The best theaters and opera houses in Florence
A visit to any of Florence’s historic theaters will round out your cultural experience of the city not just for the wide range of shows available but also for their extraordinary history. Walking through Florence can feel like you’ve stepped onto an opulent stage set adorned with pristine Renaissance palazzi and centuries old art and statuary so it’s no wonder that opera literally got its start in Florence. In 1598 the very first opera ever was performed at the Palazzo Corsi (Jacopo Peri’s lost Dafne) and from there the form swept across Europe. The Medici family had always been patrons of the arts and in the 16th-18th centuries their wealth and musical interests led to the formation of numerous drama and theatrical societies as well as the invention of the pianoforte by Bartolomeo Cristofori. Many of the musical instruments owned by the Medici (including an original Stradivarius) can now be seen in the Accademia Gallery along with Michelangelo’s David. Today, Florence is home to numerous historic theater houses that each have formidable claims to fame.
Via Ricasoli 3/5 (Duomo)
Whichever way you look at it, when it comes to theaters in Florence, Teatro Niccolini did it first. It’s the oldest theater in the city and one of the first modern theaters in Europe. Opened in the 1650s, it housed the Concordi Company, the first drama academy in Florence founded by nobles under the protection of Don Lorenzo de Medici (they wanted a theatrical space of their own outside the Medici court). In 1888 it even became the first theater in Tuscany to have electricity! Today the theater offers a program of avant-garde theatrical shows and experiences often pertaining to literature due to the attached bookstore Caffe Letterario Niccolini.

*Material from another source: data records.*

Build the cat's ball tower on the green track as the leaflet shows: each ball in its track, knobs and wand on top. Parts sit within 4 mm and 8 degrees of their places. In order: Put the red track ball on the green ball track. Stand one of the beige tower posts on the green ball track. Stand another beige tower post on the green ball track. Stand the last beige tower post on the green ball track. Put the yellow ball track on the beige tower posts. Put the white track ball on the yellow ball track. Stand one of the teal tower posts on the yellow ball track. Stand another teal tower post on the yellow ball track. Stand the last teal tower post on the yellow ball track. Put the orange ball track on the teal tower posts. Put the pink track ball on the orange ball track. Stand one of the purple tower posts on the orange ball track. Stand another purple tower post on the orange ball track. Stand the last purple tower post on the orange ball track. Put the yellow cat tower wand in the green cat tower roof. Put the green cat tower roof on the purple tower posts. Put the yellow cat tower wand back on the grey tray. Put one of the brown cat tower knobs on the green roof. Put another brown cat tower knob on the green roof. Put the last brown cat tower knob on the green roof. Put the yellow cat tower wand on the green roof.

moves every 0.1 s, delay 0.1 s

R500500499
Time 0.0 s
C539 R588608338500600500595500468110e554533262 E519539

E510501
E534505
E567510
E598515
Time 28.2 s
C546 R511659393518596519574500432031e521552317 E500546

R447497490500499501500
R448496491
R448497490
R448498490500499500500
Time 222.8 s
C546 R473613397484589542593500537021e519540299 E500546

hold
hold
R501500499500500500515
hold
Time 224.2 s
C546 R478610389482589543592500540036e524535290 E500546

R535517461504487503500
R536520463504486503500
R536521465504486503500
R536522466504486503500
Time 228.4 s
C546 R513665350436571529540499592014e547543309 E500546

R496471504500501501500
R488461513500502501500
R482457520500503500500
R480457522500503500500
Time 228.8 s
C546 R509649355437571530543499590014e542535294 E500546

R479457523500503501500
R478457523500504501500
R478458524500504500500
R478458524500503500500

Having recently undergone a restoration in 2016, the interior of mint, cream and gold detailing and velvet chairs offer a beautiful testament to the history of theater in Florence.
Teatro della Pergola
Via della Pergola, 12/32 (Duomo)
Florence’s second oldest theater (by just a few years), Della Pergola Theatre offers its visitors history and opulence in a romantic 17th century atmosphere. Designed by Ferdinando Tacca (son of Pietro Tacca), it opened just a few years after the Teatro Niccolini to house the Academy of Melodrama and its claims to fame only increase from there. Tiered, enclosed box seats were supposedly invented in this very theater, some say to prevent warring Italian families from getting into fights during shows, but probably to create a more intimate and private viewing experience for which they are still enjoyed today. Verdi debuted his Macbeth here in 1847 and the stool on which he sat during rehearsals is preserved in the theater’s museum. Antonio Meucci, the Italian inventor of the telephone (his patent was submitted five years before Alexander Graham Bell’s) experimented with his voice communication system between La Pergola’s control room and the stage. La Pergola was declared a national monument in 1925 and today is the center of the Teatro della Toscana Foundation. To all of this history add one of the most charming and atmospheric theater interiors in the city plus a full theatrical program and there is no reason you should skip a visit to La Pergola on your next visit to Florence.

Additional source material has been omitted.